It's All in the Genes

John Wasmuth had a feeling that a long-sought gene for dwarfism was in his lab freezer: other biologists had narrowed the search for the defective gene, and the University of California, Irvine, geneticist suspected the culprit was among the bits of DNA on ice. But which bit? To find out, he could have painstakingly put each gene into lab animals to see if any of the unknown genes made them short. But these are the '90s, when mice of the bewhiskered kind are giving way in biology labs to mice of the electronic kind. So instead, Wasmuth had his computer jocks send a description of the mystery DNA over the Internet to GenBank, a database at the National Center for Biotechnology Information (part of the National Institutes of Health). In seconds the computer found a match: one of the mystery genes resembled a database gene that lets cells snatch up a growth hormone from the blood. The matched DNA, Wasmuth and colleagues reported last month, is the gene for the most common form of dwarfism. The find should one day allow prenatal screening for a fatal form of the condition. More sweeping, says geneticist Victor McKusick of Johns Hopkins University, the discovery shows that this use of computers "is the future of biology."

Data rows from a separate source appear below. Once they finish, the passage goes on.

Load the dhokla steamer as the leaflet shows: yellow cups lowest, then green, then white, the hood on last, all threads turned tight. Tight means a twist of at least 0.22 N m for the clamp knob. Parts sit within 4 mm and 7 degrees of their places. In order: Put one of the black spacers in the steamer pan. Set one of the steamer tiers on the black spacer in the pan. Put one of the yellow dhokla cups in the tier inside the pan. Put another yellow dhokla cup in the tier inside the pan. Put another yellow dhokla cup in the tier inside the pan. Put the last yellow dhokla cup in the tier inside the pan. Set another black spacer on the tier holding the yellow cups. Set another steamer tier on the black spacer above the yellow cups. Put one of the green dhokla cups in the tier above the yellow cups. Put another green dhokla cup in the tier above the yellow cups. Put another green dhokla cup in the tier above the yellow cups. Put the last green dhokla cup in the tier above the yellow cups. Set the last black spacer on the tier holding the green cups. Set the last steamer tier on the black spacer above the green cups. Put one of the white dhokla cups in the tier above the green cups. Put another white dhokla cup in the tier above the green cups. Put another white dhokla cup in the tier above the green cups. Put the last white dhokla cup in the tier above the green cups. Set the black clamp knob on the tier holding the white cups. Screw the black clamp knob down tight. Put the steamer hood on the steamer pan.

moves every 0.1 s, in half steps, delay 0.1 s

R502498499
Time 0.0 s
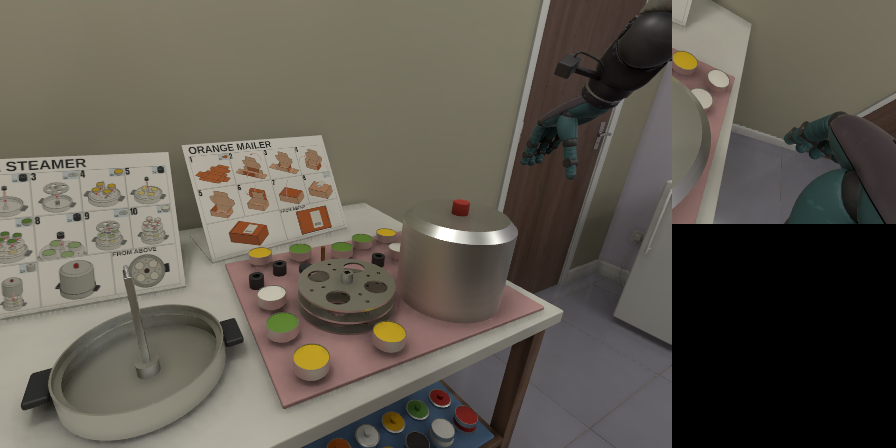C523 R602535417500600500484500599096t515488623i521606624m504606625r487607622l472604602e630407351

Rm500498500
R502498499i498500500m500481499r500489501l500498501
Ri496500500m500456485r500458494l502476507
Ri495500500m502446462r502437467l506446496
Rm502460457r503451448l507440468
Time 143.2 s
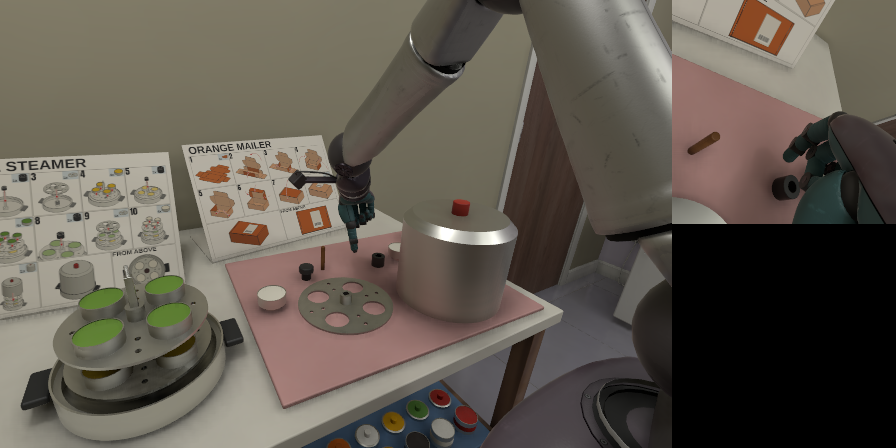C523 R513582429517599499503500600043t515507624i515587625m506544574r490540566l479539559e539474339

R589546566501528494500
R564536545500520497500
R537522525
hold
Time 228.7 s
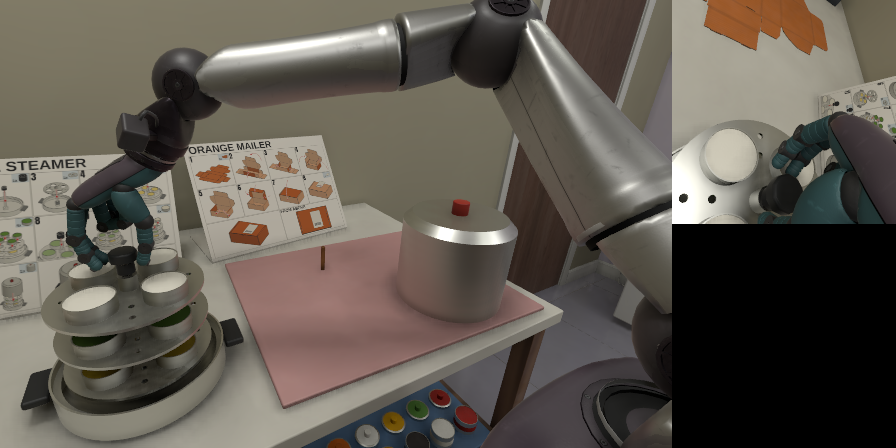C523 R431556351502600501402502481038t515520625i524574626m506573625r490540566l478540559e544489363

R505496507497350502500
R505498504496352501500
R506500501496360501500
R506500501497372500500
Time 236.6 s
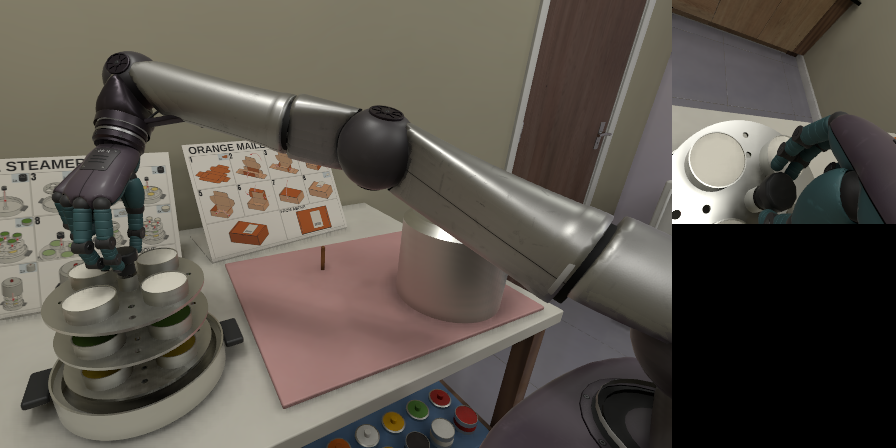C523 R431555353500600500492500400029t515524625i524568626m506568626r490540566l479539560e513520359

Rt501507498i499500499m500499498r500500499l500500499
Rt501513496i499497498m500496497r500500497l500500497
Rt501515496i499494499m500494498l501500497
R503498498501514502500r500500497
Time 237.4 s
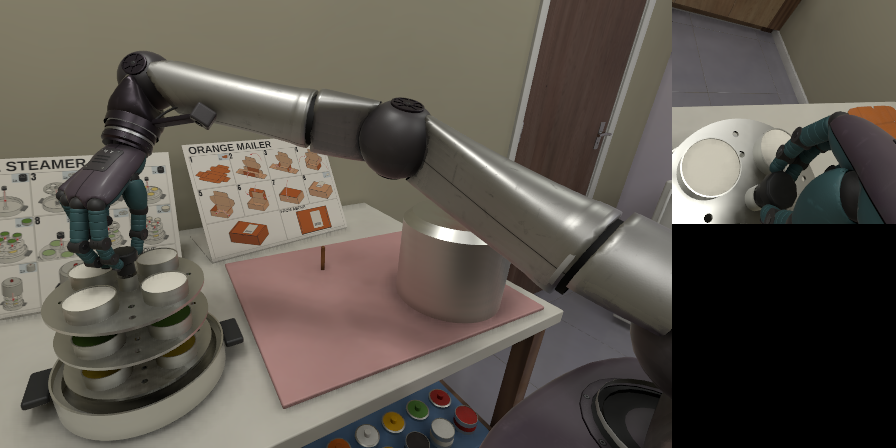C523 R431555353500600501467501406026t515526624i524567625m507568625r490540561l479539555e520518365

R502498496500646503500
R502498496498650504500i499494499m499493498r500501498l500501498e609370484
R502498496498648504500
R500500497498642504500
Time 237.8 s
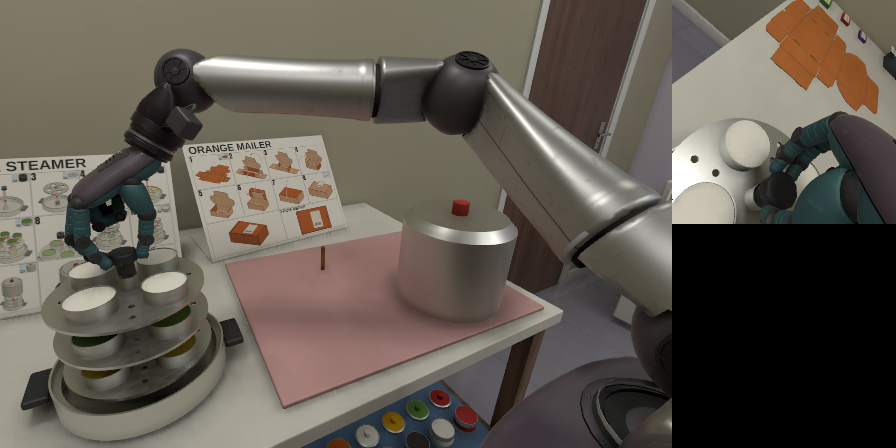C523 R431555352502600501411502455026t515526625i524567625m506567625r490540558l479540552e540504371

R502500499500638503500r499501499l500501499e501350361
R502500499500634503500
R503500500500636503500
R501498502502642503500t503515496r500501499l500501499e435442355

That's because computers allow researchers "to make discoveries that were previously not possible," says Scott Humphries of MasPar Computer Corp. MasPar produces software for what is now known as computational biology: one program reads the chemical "letters" that spell out a mystery gene and compares them to sequences that spell out known genes, stored in a database. (Genes are made up of units designated A, T, G or C.) Finding a match is not simply a matter of holding up one string of A-T-G-C's to others, explains Keith Robison, a graduate student in molecular biology at Harvard University. A mere human could do that, if given a few months. Instead, the software performs the biochemical equivalent of preparing a recipe, tasting it and deciding whether it re-sembles the dish a known recipe makes. In technical terms, it decides whether the A's, T's, G's and C's in the new gene spell the same protein as those in a known gene.

"By looking for related genes whose functions are known," says biochemist William Pearson of the University of Virginia, you can "identify candidates for the cause of the [human] disease." Some successes:

The first eureka moment for computational biology came in 1983, when researchers found that a cancer gene is 87 percent similar to a gene that makes a substance that stimulates cells to grow. "It became clear how the [cancer] gene caused cells to begin dividing," says Pearson: by pushing them into hypergrowth.

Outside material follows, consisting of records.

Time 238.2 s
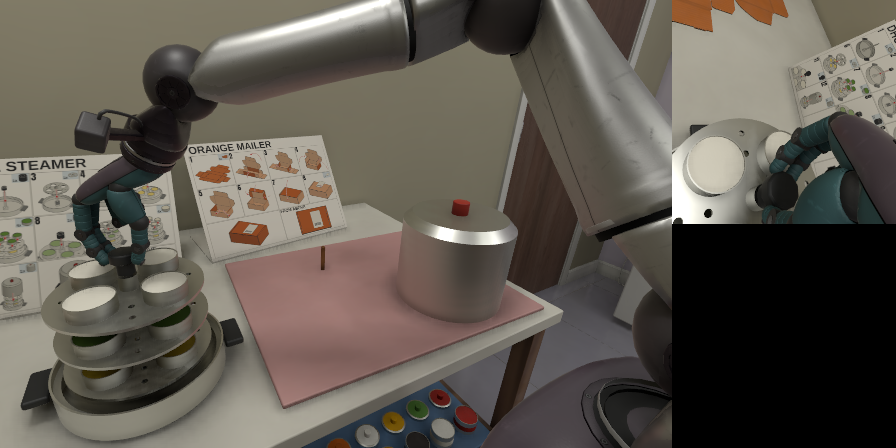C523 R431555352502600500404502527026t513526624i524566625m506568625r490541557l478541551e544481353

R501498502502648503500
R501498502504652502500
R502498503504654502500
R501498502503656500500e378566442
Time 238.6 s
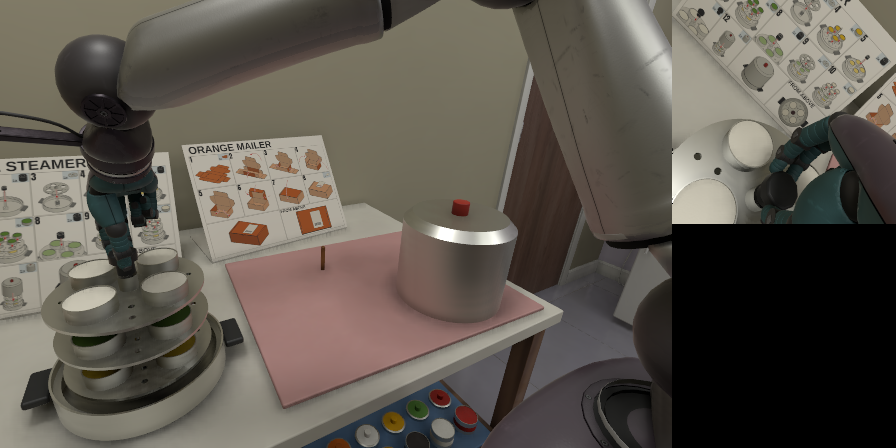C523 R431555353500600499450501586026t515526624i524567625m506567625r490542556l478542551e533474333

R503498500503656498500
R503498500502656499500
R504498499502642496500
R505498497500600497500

In 1989 geneticists discovered that the gene for cystic fibrosis matches a bacteria gene. Since this primitive gene carries substances into and out of bacteria, biologists realized that CF must arise when such substances cannot cross into lung cells. And that has suggested new therapies for the fatal disease.

In 1992, researchers led by Greg Lennon of Lawrence Livermore National Laboratory found that a new gene matched a whole slew of database genes: all make enzymes that cripple nerves controlling muscles. With the match, the scientists had discovered the gene that causes myotonic dystrophy, a muscle-wasting disease that afflicts more than 35,000 Americans.

Not all of this work is serious. Last summer NCBI's Mark Boguski sought a match for the DNA sequence printed in "Jurassic Park." It wasn't T. rex; the computer told him it was bacterial DNA.

"It would be hard to find a recent DNA-based discovery that didn't use these tools," says Lennon. That's bad news for scientists who aren't computer-savvy. In one case, Oregon researchers missed discovering a colon-cancer gene because they used the wrong software: it failed to look in every nook and cranny of the database. This spring, researchers at Hopkins found the gene but made their own costly cy-bergoof. They had sought the match not in a free database but in a commercial one. The owner, Human Genome Sciences Inc., of Maryland, requires scientists to give it exclusive rights to any product from the discovery. Any profits from, say, kits for detecting the cancer gene will go to the private firm.

Databases now contain upwards of 200,000 DNA sequences; GenBank doubles in size every 21 months. Boguski, who helps run it, even foresees the day when software agents dubbed "knowbots" will automatically search out genetic matches. "It will be possible for these agents to make discoveries and just sort of let us know," he says. Or, they can team up with a word processor, report the discovery themselves and leave humans out of the loop entirely.